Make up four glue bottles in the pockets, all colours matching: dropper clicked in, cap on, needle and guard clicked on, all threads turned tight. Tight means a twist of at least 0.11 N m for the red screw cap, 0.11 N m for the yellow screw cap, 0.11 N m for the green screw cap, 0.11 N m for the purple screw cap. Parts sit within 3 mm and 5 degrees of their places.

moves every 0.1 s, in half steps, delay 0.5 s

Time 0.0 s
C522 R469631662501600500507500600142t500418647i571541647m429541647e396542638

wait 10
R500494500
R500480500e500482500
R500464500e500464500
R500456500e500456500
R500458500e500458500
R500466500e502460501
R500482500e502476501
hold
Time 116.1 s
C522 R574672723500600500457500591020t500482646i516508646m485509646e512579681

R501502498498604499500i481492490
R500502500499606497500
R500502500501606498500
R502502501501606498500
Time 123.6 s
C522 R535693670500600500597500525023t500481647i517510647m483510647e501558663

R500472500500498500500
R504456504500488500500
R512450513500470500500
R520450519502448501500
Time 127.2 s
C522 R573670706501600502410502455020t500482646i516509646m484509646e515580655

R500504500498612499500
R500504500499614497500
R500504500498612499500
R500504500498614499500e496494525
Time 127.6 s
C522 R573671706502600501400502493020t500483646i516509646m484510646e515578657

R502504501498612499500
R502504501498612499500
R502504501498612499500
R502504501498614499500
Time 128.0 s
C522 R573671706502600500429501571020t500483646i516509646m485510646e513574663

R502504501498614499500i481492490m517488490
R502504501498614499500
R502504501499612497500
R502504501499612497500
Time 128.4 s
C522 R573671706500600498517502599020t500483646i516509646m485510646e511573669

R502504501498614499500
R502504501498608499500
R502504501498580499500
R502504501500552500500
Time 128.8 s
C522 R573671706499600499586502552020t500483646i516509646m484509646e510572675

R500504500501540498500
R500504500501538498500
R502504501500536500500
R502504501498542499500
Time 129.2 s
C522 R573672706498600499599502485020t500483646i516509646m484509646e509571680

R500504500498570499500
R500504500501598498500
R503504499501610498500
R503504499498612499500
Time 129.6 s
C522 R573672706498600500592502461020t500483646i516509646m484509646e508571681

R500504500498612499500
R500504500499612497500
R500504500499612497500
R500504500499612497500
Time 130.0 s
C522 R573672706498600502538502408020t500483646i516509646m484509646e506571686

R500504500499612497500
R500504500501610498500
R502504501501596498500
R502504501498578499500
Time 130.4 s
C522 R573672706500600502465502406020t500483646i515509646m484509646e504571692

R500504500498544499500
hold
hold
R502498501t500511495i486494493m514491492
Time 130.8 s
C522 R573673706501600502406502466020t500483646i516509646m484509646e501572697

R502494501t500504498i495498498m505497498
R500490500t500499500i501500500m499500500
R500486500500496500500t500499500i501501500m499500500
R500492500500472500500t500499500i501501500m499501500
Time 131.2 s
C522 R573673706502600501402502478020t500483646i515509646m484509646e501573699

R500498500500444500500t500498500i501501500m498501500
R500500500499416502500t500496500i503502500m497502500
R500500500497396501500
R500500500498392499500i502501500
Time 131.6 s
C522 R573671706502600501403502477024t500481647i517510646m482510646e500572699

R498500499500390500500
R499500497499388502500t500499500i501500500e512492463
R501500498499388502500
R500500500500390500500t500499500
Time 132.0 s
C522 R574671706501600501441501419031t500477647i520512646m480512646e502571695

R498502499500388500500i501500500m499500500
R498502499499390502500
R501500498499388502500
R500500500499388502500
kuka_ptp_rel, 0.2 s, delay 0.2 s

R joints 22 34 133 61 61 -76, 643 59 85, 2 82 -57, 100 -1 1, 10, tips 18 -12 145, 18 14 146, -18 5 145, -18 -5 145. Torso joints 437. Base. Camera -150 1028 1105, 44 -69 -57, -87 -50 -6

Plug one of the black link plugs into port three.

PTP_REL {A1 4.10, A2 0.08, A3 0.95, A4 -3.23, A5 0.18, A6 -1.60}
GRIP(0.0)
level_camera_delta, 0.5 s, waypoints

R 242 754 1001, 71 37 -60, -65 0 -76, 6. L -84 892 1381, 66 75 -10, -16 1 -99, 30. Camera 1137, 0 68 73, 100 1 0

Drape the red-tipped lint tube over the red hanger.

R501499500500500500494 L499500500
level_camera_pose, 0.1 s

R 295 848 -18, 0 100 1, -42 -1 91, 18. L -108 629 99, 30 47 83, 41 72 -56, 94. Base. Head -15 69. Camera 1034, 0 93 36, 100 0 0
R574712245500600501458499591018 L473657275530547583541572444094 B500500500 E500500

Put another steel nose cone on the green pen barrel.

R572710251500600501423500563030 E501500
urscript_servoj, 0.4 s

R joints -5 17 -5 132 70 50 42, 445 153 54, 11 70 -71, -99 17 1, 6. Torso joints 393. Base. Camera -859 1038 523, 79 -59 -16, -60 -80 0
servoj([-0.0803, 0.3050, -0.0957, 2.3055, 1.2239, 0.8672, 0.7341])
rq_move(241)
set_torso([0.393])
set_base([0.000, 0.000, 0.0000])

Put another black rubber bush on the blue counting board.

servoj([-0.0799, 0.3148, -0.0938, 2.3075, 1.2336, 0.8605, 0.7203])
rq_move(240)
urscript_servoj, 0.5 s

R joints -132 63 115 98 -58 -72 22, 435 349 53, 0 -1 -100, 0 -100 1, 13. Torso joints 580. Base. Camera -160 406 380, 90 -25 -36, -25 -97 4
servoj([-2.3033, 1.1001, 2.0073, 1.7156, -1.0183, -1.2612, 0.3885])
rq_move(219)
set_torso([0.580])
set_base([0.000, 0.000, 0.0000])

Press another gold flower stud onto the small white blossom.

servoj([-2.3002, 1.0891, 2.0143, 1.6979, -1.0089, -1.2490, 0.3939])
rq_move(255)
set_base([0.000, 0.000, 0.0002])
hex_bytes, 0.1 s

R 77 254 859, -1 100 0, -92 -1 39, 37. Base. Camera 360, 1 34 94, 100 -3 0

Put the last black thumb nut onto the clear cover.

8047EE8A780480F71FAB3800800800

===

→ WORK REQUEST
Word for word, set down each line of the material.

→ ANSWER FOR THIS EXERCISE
Make up four glue bottles in the pockets, all colours matching: dropper clicked in, cap on, needle and guard clicked on, all threads turned tight. Tight means a twist of at least 0.11 N m for the red screw cap, 0.11 N m for the yellow screw cap, 0.11 N m for the green screw cap, 0.11 N m for the purple screw cap. Parts sit within 3 mm and 5 degrees of their places.

moves every 0.1 s, in half steps, delay 0.5 s

Time 0.0 s
C522 R469631662501600500507500600142t500418647i571541647m429541647e396542638

wait 10
R500494500
R500480500e500482500
R500464500e500464500
R500456500e500456500
R500458500e500458500
R500466500e502460501
R500482500e502476501
hold
Time 116.1 s
C522 R574672723500600500457500591020t500482646i516508646m485509646e512579681

R501502498498604499500i481492490
R500502500499606497500
R500502500501606498500
R502502501501606498500
Time 123.6 s
C522 R535693670500600500597500525023t500481647i517510647m483510647e501558663

R500472500500498500500
R504456504500488500500
R512450513500470500500
R520450519502448501500
Time 127.2 s
C522 R573670706501600502410502455020t500482646i516509646m484509646e515580655

R500504500498612499500
R500504500499614497500
R500504500498612499500
R500504500498614499500e496494525
Time 127.6 s
C522 R573671706502600501400502493020t500483646i516509646m484510646e515578657

R502504501498612499500
R502504501498612499500
R502504501498612499500
R502504501498614499500
Time 128.0 s
C522 R573671706502600500429501571020t500483646i516509646m485510646e513574663

R502504501498614499500i481492490m517488490
R502504501498614499500
R502504501499612497500
R502504501499612497500
Time 128.4 s
C522 R573671706500600498517502599020t500483646i516509646m485510646e511573669

R502504501498614499500
R502504501498608499500
R502504501498580499500
R502504501500552500500
Time 128.8 s
C522 R573671706499600499586502552020t500483646i516509646m484509646e510572675

R500504500501540498500
R500504500501538498500
R502504501500536500500
R502504501498542499500
Time 129.2 s
C522 R573672706498600499599502485020t500483646i516509646m484509646e509571680

R500504500498570499500
R500504500501598498500
R503504499501610498500
R503504499498612499500
Time 129.6 s
C522 R573672706498600500592502461020t500483646i516509646m484509646e508571681

R500504500498612499500
R500504500499612497500
R500504500499612497500
R500504500499612497500
Time 130.0 s
C522 R573672706498600502538502408020t500483646i516509646m484509646e506571686

R500504500499612497500
R500504500501610498500
R502504501501596498500
R502504501498578499500
Time 130.4 s
C522 R573672706500600502465502406020t500483646i515509646m484509646e504571692

R500504500498544499500
hold
hold
R502498501t500511495i486494493m514491492
Time 130.8 s
C522 R573673706501600502406502466020t500483646i516509646m484509646e501572697

R502494501t500504498i495498498m505497498
R500490500t500499500i501500500m499500500
R500486500500496500500t500499500i501501500m499500500
R500492500500472500500t500499500i501501500m499501500
Time 131.2 s
C522 R573673706502600501402502478020t500483646i515509646m484509646e501573699

R500498500500444500500t500498500i501501500m498501500
R500500500499416502500t500496500i503502500m497502500
R500500500497396501500
R500500500498392499500i502501500
Time 131.6 s
C522 R573671706502600501403502477024t500481647i517510646m482510646e500572699

R498500499500390500500
R499500497499388502500t500499500i501500500e512492463
R501500498499388502500
R500500500500390500500t500499500
Time 132.0 s
C522 R574671706501600501441501419031t500477647i520512646m480512646e502571695

R498502499500388500500i501500500m499500500
R498502499499390502500
R501500498499388502500
R500500500499388502500
kuka_ptp_rel, 0.2 s, delay 0.2 s

R joints 22 34 133 61 61 -76, 643 59 85, 2 82 -57, 100 -1 1, 10, tips 18 -12 145, 18 14 146, -18 5 145, -18 -5 145. Torso joints 437. Base. Camera -150 1028 1105, 44 -69 -57, -87 -50 -6

Plug one of the black link plugs into port three.

PTP_REL {A1 4.10, A2 0.08, A3 0.95, A4 -3.23, A5 0.18, A6 -1.60}
GRIP(0.0)
level_camera_delta, 0.5 s, waypoints

R 242 754 1001, 71 37 -60, -65 0 -76, 6. L -84 892 1381, 66 75 -10, -16 1 -99, 30. Camera 1137, 0 68 73, 100 1 0

Drape the red-tipped lint tube over the red hanger.

R501499500500500500494 L499500500
level_camera_pose, 0.1 s

R 295 848 -18, 0 100 1, -42 -1 91, 18. L -108 629 99, 30 47 83, 41 72 -56, 94. Base. Head -15 69. Camera 1034, 0 93 36, 100 0 0
R574712245500600501458499591018 L473657275530547583541572444094 B500500500 E500500

Put another steel nose cone on the green pen barrel.

R572710251500600501423500563030 E501500
urscript_servoj, 0.4 s

R joints -5 17 -5 132 70 50 42, 445 153 54, 11 70 -71, -99 17 1, 6. Torso joints 393. Base. Camera -859 1038 523, 79 -59 -16, -60 -80 0
servoj([-0.0803, 0.3050, -0.0957, 2.3055, 1.2239, 0.8672, 0.7341])
rq_move(241)
set_torso([0.393])
set_base([0.000, 0.000, 0.0000])

Put another black rubber bush on the blue counting board.

servoj([-0.0799, 0.3148, -0.0938, 2.3075, 1.2336, 0.8605, 0.7203])
rq_move(240)
urscript_servoj, 0.5 s

R joints -132 63 115 98 -58 -72 22, 435 349 53, 0 -1 -100, 0 -100 1, 13. Torso joints 580. Base. Camera -160 406 380, 90 -25 -36, -25 -97 4
servoj([-2.3033, 1.1001, 2.0073, 1.7156, -1.0183, -1.2612, 0.3885])
rq_move(219)
set_torso([0.580])
set_base([0.000, 0.000, 0.0000])

Press another gold flower stud onto the small white blossom.

servoj([-2.3002, 1.0891, 2.0143, 1.6979, -1.0089, -1.2490, 0.3939])
rq_move(255)
set_base([0.000, 0.000, 0.0002])
hex_bytes, 0.1 s

R 77 254 859, -1 100 0, -92 -1 39, 37. Base. Camera 360, 1 34 94, 100 -3 0

Put the last black thumb nut onto the clear cover.

8047EE8A780480F71FAB3800800800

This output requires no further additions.